(Image Source: MSNBC)
BY LAUREN ZIMA
New documents filed in a court battle where $400 million is at stake reveal the reclusive life of copper heiress Huguette Clark.
You’ve heard of The Great Gatsby and Grey Gardens, but you probably haven’t heard of Clark -- and she wanted it that way. The very private heiress died in May at age 104. In the months before her death, MSNBC began investigating how her fortune was handled. Clark’s family had complained that her lawyer and accountant had cut them off from contact with her.
The New York Post has the story on the first documents in the case.

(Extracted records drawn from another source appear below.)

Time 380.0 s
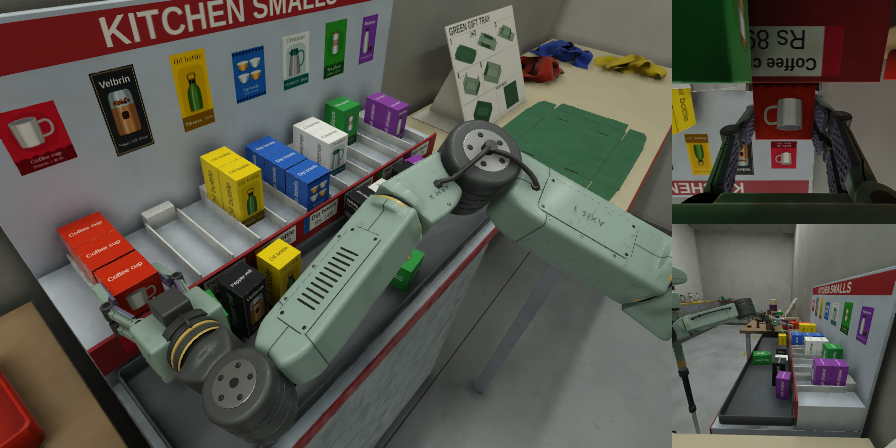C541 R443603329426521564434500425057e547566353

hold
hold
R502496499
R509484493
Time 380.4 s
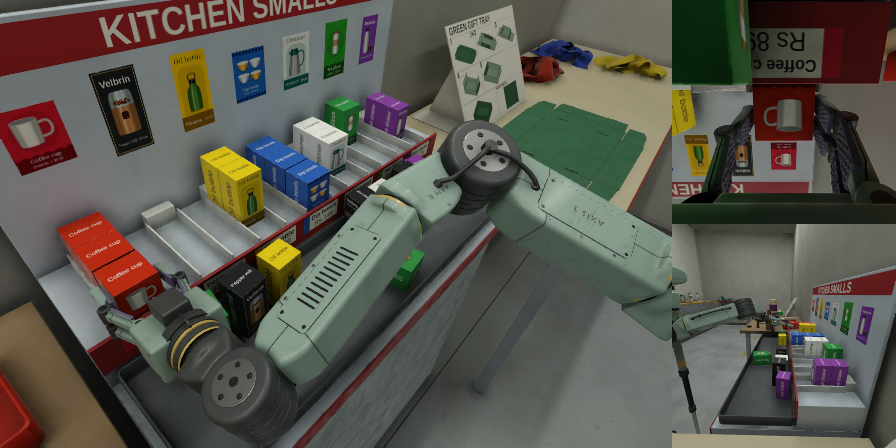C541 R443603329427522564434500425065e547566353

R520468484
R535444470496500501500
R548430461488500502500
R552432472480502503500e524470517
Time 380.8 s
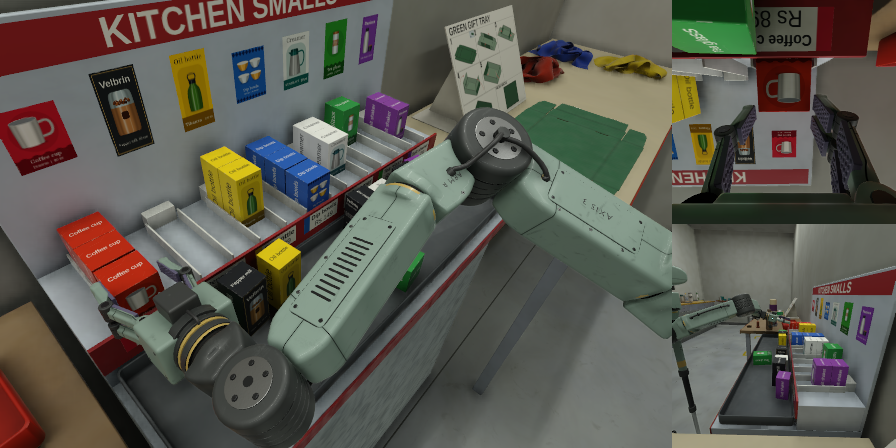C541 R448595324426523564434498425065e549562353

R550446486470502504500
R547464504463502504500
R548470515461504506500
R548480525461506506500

“Investigators ... are focused on the management of Clark’s $400 million fortune … As part of those probes, a judge ordered [her lawyer and accountant] to account for every penny they spent in Clark’s name as they handled her affairs … the 2,800-page accounting … offers the first detailed glimpse of the mysterious millionairess’ financial and emotional life.”
That document, which covers spending in the last 14 years of Clark’s life, reveals just how reclusive she had become. These photos are of her 52-acre, $24 million Connecticut estate, but she hadn’t been there in years. The New York Times explains.
“Mrs. Clark was from her 30s onward an antisocial socialite, an enigmatic figure whose closest companions were her mother and her dolls. … She ate … crackers and sardines and watched television, most avidly ‘The Flintstones.’”
Indeed, she had a priceless collection of thousands of dolls and a 42-bedroom apartment on Fifth Avenue worth $100 million, but Clark had lived under an alias in hospitals since the 1980s, even when her health was good.
The document reveals that, while Clark was living in that simple hospital room, she was supposedly spending $1 million a month. In addition, her lawyer and accountant spent $123.6 million of her money in 14 years.
In a story from May, NBC explains how the pair first raised eyebrows.
“Wally Bock quietly arranged to sell Clark’s rare Stradivarius violin for $6 million, and her Renoir painting for $23.5 million. Now investigators want to know -- where did the money go?”
Clark’s lawyer and accountant were also left another $17 million in her will, but her family got nothing. For now, her assets are frozen as the legal battle continues.